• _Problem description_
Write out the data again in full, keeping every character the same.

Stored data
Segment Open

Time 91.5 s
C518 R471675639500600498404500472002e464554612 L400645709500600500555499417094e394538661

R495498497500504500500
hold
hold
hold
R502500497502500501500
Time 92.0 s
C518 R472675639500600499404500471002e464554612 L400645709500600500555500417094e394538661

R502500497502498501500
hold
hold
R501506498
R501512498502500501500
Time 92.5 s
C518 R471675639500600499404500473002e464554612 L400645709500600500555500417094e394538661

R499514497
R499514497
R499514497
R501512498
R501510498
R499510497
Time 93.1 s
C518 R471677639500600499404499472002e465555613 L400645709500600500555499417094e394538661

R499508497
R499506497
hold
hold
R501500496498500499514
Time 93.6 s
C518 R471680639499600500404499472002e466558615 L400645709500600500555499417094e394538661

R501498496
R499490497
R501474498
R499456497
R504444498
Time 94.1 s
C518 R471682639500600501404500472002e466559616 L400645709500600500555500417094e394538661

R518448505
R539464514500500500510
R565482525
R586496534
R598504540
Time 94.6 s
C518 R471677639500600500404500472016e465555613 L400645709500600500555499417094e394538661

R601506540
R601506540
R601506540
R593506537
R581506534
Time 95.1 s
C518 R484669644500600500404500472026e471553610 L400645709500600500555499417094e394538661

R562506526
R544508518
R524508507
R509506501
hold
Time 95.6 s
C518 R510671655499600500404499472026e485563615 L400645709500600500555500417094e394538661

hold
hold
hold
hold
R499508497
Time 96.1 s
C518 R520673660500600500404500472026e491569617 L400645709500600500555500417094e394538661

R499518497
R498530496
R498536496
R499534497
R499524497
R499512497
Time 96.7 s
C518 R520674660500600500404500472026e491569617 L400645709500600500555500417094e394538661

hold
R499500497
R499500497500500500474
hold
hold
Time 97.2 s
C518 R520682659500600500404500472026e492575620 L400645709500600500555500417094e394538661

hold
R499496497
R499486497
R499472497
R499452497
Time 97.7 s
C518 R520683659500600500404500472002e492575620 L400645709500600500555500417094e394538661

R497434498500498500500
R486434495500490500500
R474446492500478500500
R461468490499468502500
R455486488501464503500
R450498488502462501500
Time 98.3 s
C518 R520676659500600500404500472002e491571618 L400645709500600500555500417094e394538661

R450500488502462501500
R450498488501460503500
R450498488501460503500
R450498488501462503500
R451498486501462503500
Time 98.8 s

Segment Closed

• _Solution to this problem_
Time 91.5 s
C518 R471675639500600498404500472002e464554612 L400645709500600500555499417094e394538661

R495498497500504500500
hold
hold
hold
R502500497502500501500
Time 92.0 s
C518 R472675639500600499404500471002e464554612 L400645709500600500555500417094e394538661

R502500497502498501500
hold
hold
R501506498
R501512498502500501500
Time 92.5 s
C518 R471675639500600499404500473002e464554612 L400645709500600500555500417094e394538661

R499514497
R499514497
R499514497
R501512498
R501510498
R499510497
Time 93.1 s
C518 R471677639500600499404499472002e465555613 L400645709500600500555499417094e394538661

R499508497
R499506497
hold
hold
R501500496498500499514
Time 93.6 s
C518 R471680639499600500404499472002e466558615 L400645709500600500555499417094e394538661

R501498496
R499490497
R501474498
R499456497
R504444498
Time 94.1 s
C518 R471682639500600501404500472002e466559616 L400645709500600500555500417094e394538661

R518448505
R539464514500500500510
R565482525
R586496534
R598504540
Time 94.6 s
C518 R471677639500600500404500472016e465555613 L400645709500600500555499417094e394538661

R601506540
R601506540
R601506540
R593506537
R581506534
Time 95.1 s
C518 R484669644500600500404500472026e471553610 L400645709500600500555499417094e394538661

R562506526
R544508518
R524508507
R509506501
hold
Time 95.6 s
C518 R510671655499600500404499472026e485563615 L400645709500600500555500417094e394538661

hold
hold
hold
hold
R499508497
Time 96.1 s
C518 R520673660500600500404500472026e491569617 L400645709500600500555500417094e394538661

R499518497
R498530496
R498536496
R499534497
R499524497
R499512497
Time 96.7 s
C518 R520674660500600500404500472026e491569617 L400645709500600500555500417094e394538661

hold
R499500497
R499500497500500500474
hold
hold
Time 97.2 s
C518 R520682659500600500404500472026e492575620 L400645709500600500555500417094e394538661

hold
R499496497
R499486497
R499472497
R499452497
Time 97.7 s
C518 R520683659500600500404500472002e492575620 L400645709500600500555500417094e394538661

R497434498500498500500
R486434495500490500500
R474446492500478500500
R461468490499468502500
R455486488501464503500
R450498488502462501500
Time 98.3 s
C518 R520676659500600500404500472002e491571618 L400645709500600500555500417094e394538661

R450500488502462501500
R450498488501460503500
R450498488501460503500
R450498488501462503500
R451498486501462503500
Time 98.8 s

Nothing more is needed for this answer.